In our simulations, the CH4 flux into the SRZ is not constant over the course of the simulations. Thus, the results of24, where the perturbation in the CH4 supply is instantaneous and continuous, cannot be directly translated to our simulations. Their results would, however, be applicable to our experimental setup under the assumptions discussed below.

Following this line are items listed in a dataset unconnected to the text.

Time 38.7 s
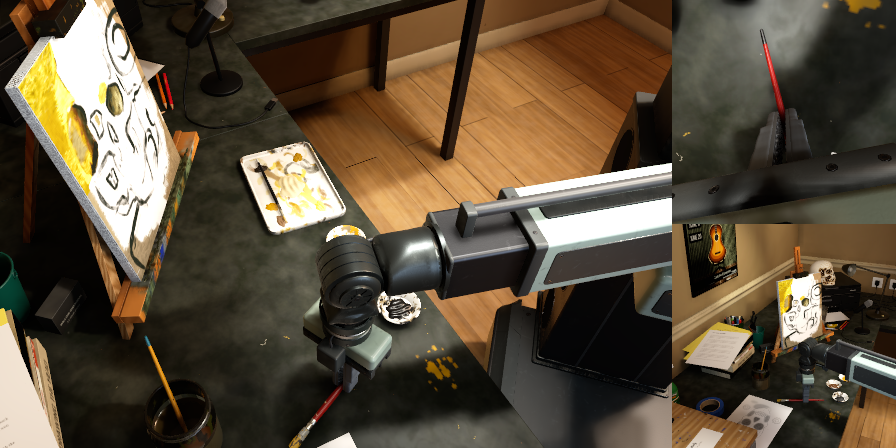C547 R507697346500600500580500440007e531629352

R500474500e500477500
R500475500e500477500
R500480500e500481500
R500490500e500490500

The onset of methane migration into the SRZ is not instantaneous in our experiments, because the heat propagation from overlying bottom waters into the sediments and the subsequent melting of hydrates takes time. Furthermore, we assume that the SRZ depth is constantly adjusting towards the equilibrium depth that is set by the instantaneous CH4 flux at the SMT. Consequently, the adjustment is halted whenever the elevated CH4 flux into the SRZ is halted. In order to take the time lag between the onset of seafloor warming and CH4 migration into the SRZ into account, as well as periods between flux pulses during which adjustment is temporarily halted (or reversed), we translate the adjustment time into a corresponding adjustment speed. This adjustment speed (6.23 cm/year in base Case A) represents the time it would take to re-equilibrate the system to a sudden and continuous CH4 flux increase, similar to the Dale et al.24 experiment. Furthermore, we assume that the SMT adjustment speed is the same when the SRZ is expanding as when it is shrinking, meaning that a reduction in biomass due to starvation (lack of CH4) occurs at the same rate as biomass builds up within the SRZ (when there is a CH4 surplus). It should be noted, however, that the results are not sensitive to this assumption because the AOM/CH4 dynamics are mainly determined by the time window just before biomass equilibration, when there is an excess of CH4 and biomass is increasing.